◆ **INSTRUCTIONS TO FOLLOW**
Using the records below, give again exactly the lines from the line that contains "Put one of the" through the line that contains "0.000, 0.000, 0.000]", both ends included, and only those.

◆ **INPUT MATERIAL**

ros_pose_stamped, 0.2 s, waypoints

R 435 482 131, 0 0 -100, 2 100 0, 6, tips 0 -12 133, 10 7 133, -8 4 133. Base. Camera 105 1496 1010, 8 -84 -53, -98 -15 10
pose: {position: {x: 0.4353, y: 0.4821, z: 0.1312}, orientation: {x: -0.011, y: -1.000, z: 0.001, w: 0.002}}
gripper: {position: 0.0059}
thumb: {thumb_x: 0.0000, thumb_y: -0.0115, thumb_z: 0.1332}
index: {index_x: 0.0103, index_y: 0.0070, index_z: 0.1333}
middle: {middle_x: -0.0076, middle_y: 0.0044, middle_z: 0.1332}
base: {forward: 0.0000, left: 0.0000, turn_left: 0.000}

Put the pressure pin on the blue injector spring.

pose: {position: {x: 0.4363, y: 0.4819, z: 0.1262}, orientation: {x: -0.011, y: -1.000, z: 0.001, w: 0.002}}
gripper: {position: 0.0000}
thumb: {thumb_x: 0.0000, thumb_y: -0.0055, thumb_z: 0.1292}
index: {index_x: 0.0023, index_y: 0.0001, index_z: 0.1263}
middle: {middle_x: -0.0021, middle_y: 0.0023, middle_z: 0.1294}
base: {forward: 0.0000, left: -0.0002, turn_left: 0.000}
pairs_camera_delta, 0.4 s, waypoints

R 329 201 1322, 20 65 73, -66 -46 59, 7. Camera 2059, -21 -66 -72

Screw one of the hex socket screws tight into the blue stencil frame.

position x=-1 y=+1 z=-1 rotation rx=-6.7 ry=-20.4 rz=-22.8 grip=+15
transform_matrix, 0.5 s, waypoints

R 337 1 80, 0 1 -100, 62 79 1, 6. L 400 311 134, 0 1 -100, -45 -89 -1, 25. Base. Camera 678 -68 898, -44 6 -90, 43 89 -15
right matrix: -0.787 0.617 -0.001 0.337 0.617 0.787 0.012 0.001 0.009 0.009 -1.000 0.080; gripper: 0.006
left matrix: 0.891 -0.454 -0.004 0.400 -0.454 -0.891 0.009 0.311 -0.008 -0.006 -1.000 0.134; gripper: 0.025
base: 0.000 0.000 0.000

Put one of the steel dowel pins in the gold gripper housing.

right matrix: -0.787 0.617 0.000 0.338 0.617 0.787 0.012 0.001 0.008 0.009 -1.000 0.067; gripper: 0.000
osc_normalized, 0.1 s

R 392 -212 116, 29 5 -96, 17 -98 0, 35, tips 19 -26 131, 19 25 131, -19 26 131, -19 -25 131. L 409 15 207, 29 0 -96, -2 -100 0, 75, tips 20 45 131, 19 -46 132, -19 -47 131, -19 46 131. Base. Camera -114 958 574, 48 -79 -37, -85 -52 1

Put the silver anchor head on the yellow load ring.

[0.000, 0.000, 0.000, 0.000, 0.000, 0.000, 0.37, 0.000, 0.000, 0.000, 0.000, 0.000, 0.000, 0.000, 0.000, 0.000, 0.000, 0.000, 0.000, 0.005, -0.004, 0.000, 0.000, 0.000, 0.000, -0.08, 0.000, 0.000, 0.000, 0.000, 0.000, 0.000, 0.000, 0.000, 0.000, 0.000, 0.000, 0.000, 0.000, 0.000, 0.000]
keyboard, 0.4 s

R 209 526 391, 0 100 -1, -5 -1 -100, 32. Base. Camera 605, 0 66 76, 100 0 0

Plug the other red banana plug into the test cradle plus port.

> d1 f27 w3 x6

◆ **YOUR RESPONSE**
Put one of the steel dowel pins in the gold gripper housing.

right matrix: -0.787 0.617 0.000 0.338 0.617 0.787 0.012 0.001 0.008 0.009 -1.000 0.067; gripper: 0.000
osc_normalized, 0.1 s

R 392 -212 116, 29 5 -96, 17 -98 0, 35, tips 19 -26 131, 19 25 131, -19 26 131, -19 -25 131. L 409 15 207, 29 0 -96, -2 -100 0, 75, tips 20 45 131, 19 -46 132, -19 -47 131, -19 46 131. Base. Camera -114 958 574, 48 -79 -37, -85 -52 1

Put the silver anchor head on the yellow load ring.

[0.000, 0.000, 0.000, 0.000, 0.000, 0.000, 0.37, 0.000, 0.000, 0.000, 0.000, 0.000, 0.000, 0.000, 0.000, 0.000, 0.000, 0.000, 0.000, 0.005, -0.004, 0.000, 0.000, 0.000, 0.000, -0.08, 0.000, 0.000, 0.000, 0.000, 0.000, 0.000, 0.000, 0.000, 0.000, 0.000, 0.000, 0.000, 0.000, 0.000, 0.000]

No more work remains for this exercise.